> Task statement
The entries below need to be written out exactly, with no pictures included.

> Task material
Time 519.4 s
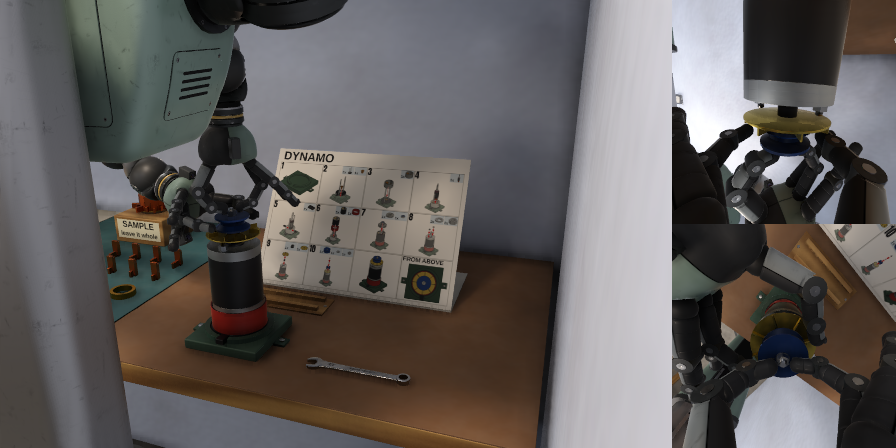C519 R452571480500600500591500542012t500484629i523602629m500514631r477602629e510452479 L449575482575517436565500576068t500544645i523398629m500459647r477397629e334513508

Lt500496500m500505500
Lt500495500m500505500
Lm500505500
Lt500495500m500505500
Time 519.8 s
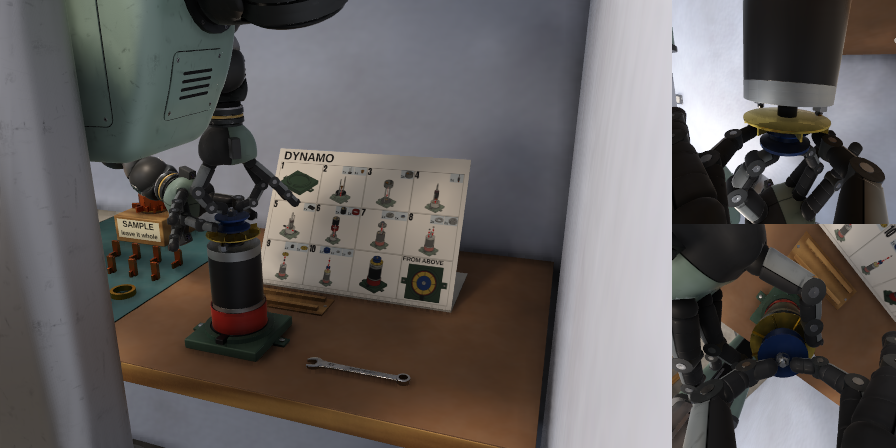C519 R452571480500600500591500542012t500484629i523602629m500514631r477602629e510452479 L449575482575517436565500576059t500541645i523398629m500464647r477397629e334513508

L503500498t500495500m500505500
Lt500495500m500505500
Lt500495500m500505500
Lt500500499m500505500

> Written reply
Time 519.4 s
C519 R452571480500600500591500542012t500484629i523602629m500514631r477602629e510452479 L449575482575517436565500576068t500544645i523398629m500459647r477397629e334513508

Lt500496500m500505500
Lt500495500m500505500
Lm500505500
Lt500495500m500505500
Time 519.8 s
C519 R452571480500600500591500542012t500484629i523602629m500514631r477602629e510452479 L449575482575517436565500576059t500541645i523398629m500464647r477397629e334513508

L503500498t500495500m500505500
Lt500495500m500505500
Lt500495500m500505500
Lt500500499m500505500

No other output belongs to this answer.